Senior editor Andrew Adams wrote the “year of the deal” piece on pages 30-31 based on several writers’ contributions throughout the year. The Inniskillin bottle represents the divestiture by Constellation Brands of all its Canadian wine holdings for $1.03 billion (Canadian). Inniskillin is likely the Constellation Canadian property with the highest profile in terms of brand recognition and prestige. The 40th anniversary bottle in the photograph has a retail price tag of $500.
All other “best-of” items were researched and written by Adams, managing editor Kate Lavin and myself. For a little background about us, we are all news reporting veterans who learned good old-fashioned journalism techniques and ethics in college, spent numerous years each writing for daily newspapers and other publications, and have found a good home at Wines & Vines in the past 10 years.

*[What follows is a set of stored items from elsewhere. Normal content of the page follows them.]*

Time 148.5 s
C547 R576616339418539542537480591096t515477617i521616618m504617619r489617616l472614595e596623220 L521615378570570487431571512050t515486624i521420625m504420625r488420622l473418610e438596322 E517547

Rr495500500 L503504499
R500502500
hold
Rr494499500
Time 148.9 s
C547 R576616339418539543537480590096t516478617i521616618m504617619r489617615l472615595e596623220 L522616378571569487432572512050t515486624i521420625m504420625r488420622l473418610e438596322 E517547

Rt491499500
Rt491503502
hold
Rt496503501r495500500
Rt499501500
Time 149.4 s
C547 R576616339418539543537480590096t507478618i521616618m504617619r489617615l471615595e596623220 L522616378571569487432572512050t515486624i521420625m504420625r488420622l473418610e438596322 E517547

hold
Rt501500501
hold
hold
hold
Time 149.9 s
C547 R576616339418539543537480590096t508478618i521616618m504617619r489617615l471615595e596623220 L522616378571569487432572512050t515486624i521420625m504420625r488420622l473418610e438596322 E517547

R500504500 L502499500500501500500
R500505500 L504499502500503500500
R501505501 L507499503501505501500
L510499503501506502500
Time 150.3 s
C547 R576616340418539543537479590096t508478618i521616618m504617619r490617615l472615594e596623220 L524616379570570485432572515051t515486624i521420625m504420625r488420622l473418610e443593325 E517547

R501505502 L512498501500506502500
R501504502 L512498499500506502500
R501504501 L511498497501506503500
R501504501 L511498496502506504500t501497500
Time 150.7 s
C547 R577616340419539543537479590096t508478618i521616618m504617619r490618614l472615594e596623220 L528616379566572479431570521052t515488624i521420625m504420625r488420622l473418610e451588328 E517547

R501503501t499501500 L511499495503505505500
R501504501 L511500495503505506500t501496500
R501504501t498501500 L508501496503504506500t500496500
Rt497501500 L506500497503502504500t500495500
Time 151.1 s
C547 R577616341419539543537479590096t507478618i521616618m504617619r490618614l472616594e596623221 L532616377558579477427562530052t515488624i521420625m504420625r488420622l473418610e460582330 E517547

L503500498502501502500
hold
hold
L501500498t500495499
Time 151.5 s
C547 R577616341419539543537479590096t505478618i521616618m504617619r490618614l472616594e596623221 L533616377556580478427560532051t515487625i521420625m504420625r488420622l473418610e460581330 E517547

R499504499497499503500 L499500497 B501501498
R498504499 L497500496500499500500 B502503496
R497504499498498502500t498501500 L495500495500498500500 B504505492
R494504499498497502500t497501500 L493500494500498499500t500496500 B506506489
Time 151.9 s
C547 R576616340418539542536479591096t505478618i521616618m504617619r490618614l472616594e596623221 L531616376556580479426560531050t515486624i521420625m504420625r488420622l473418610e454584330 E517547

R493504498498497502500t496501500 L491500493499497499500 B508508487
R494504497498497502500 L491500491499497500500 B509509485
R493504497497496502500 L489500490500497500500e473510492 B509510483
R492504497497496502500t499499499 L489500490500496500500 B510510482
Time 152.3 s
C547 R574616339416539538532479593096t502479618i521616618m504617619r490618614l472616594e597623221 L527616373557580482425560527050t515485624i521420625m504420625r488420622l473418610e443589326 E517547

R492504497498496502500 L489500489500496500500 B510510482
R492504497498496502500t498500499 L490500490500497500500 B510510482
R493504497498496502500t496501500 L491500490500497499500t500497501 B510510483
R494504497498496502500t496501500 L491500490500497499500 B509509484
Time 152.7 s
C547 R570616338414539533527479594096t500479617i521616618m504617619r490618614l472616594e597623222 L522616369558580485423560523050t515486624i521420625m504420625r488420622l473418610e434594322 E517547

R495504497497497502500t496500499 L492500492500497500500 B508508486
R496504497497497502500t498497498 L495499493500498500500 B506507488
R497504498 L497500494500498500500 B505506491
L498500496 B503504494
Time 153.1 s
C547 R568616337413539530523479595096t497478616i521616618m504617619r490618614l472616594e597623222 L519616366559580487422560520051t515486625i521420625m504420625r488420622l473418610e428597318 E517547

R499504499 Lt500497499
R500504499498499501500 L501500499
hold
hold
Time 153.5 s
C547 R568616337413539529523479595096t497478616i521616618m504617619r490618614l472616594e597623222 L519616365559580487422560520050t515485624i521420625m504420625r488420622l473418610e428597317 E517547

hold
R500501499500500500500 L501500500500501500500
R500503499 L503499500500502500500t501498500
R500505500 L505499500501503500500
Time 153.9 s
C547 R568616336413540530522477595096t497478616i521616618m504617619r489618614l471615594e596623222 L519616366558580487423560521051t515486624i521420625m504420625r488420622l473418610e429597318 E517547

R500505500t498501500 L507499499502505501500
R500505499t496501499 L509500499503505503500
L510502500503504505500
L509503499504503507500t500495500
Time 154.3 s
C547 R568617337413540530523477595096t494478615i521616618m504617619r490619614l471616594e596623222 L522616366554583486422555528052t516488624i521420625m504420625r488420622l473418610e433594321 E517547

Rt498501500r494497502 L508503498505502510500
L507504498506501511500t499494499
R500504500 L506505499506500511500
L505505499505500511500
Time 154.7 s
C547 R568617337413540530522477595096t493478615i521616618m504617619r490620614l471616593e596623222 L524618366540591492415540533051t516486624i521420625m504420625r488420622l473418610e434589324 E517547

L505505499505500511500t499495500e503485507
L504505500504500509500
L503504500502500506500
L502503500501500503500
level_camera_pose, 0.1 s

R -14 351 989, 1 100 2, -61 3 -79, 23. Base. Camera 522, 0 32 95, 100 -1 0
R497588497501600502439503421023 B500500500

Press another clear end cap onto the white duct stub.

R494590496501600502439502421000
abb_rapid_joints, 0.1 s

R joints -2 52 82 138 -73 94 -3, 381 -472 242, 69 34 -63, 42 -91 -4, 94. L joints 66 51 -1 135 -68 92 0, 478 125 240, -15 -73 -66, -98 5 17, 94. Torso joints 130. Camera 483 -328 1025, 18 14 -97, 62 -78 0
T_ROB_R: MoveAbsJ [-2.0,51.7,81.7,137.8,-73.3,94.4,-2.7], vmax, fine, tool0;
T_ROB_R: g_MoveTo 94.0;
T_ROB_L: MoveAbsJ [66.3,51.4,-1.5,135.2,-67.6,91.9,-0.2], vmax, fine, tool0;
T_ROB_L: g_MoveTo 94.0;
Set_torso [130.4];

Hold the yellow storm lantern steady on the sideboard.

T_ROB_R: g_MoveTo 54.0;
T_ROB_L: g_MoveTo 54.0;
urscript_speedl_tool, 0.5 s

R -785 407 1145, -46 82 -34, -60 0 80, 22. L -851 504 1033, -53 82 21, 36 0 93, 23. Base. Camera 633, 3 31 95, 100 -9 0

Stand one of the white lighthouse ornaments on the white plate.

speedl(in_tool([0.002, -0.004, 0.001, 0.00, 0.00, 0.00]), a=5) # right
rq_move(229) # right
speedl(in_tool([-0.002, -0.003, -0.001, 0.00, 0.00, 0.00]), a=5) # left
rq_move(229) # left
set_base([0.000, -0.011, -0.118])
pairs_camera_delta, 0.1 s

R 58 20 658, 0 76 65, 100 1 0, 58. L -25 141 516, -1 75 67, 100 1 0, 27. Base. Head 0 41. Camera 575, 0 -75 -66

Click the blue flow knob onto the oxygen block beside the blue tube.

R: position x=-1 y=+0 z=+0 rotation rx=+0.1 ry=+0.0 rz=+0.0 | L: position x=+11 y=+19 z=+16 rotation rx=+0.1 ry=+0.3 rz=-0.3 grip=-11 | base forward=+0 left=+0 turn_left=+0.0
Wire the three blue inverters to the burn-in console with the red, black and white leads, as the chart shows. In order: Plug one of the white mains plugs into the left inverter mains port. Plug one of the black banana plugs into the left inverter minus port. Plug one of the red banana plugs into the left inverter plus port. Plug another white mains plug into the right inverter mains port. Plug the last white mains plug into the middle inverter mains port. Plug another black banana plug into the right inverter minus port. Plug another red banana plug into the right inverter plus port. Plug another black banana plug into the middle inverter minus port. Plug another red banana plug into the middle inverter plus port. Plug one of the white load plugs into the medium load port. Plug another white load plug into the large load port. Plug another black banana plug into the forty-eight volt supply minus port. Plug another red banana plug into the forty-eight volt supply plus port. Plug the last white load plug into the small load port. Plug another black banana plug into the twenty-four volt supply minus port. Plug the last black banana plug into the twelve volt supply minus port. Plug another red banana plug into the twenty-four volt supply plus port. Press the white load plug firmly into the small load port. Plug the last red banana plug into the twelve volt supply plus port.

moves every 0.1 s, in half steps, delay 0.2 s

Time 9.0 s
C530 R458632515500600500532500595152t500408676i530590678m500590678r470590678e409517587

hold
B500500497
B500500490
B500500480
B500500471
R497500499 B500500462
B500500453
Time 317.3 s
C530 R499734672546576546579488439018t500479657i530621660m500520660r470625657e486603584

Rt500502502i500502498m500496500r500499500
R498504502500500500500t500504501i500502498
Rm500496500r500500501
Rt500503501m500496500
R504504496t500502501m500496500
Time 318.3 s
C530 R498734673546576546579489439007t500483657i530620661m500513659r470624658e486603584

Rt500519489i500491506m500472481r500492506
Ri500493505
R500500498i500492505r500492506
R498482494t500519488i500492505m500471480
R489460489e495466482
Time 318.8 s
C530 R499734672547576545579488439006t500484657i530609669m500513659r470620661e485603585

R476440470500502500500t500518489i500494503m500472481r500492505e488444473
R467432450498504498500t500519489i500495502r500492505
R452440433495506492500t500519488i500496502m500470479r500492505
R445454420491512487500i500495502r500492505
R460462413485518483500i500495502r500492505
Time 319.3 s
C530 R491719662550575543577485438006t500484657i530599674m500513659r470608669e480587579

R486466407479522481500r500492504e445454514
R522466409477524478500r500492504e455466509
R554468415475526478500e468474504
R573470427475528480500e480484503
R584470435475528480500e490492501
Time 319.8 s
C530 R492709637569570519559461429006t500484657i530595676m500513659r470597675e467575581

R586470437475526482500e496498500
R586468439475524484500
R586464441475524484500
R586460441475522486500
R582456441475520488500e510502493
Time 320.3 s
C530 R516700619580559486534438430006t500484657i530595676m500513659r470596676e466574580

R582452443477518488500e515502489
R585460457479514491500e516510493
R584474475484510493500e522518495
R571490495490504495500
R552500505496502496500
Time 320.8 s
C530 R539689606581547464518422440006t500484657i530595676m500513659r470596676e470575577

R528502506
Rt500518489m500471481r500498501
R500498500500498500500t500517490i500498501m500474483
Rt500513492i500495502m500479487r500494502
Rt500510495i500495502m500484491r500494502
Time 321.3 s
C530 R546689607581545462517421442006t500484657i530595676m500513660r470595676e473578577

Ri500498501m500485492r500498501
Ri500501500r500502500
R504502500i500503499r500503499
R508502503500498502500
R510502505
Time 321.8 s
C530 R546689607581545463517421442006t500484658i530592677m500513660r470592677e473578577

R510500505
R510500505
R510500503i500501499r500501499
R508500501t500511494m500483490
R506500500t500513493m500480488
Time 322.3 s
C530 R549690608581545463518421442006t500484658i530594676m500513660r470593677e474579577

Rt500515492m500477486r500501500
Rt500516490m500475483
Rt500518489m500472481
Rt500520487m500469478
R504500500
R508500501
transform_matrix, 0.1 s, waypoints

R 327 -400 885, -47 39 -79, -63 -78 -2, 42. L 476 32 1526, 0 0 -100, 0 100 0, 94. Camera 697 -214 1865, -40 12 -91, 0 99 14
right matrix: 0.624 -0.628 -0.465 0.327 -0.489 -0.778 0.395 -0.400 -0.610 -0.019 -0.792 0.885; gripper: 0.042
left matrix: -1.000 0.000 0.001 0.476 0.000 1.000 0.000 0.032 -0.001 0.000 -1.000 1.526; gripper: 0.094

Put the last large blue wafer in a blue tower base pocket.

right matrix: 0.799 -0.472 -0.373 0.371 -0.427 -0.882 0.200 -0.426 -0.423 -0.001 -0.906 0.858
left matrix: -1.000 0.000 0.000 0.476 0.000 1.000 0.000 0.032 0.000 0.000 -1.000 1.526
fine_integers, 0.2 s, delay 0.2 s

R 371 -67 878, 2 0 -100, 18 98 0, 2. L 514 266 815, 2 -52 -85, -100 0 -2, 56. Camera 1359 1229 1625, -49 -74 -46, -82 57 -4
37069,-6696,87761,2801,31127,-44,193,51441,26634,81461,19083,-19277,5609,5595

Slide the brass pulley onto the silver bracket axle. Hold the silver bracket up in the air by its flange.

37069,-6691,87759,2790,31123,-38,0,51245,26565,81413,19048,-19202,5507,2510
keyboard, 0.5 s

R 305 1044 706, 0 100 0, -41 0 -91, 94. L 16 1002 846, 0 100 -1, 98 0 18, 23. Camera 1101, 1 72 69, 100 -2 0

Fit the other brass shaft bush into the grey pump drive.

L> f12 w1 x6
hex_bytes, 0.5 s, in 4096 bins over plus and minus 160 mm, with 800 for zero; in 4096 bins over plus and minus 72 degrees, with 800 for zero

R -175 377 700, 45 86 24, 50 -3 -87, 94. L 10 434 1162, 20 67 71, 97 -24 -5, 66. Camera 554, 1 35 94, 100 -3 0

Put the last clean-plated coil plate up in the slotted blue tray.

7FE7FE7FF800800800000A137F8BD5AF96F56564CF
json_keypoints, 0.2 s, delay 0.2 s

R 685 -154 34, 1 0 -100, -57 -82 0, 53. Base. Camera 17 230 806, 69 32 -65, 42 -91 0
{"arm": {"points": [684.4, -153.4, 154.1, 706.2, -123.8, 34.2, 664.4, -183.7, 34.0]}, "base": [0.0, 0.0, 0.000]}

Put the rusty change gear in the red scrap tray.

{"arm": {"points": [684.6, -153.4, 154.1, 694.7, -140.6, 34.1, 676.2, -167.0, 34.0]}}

Together we have 60-plus years of journalism experience, and a majority of those years were spent covering wine.
We enjoyed poring over the piles of data we collected and the more than 250 individual, original news stories that we and other contributors wrote for Wines & Vines throughout the year, in order to select the most interesting and outstanding items. We hope you enjoy reading the report as much as we did writing it, and we would love to hear your feedback about it. Please feel free to email me with comments at jim@winesandvines.com.
Elsewhere in the issue you’ll find articles spanning the whole cycle of grape and wine production—everything from planting vineyards with “big vines” to save money and time (page 26) to how oxygen affects wine years after it’s been bottled (page 56). The oxygen theme continues in an article about research done at Ohio wineries on how much oxygen is entering their wines during bottling (page 74).
Also worth noting is Northwest correspondent Peter Mitham’s Technical Spotlight about an ambitious new Pinot Noir estate in Oregon named Domaine Roy (page 64), a look at where barrel prices may go in 2017 (page 52), and a preview of the educational sessions slated for the wine industry’s biggest gathering of the year, the Unified Wine & Grape Symposium (page 42), which takes place Jan. 24-26.
It’s been a pleasure to serve you in 2016 with the best news, data, scientific findings and practical advice that our team could provide. We hope to hear from you frequently and see you soon, most likely at the Unified Symposium in Sacramento, Calif. Best wishes from all of us at Wines & Vines.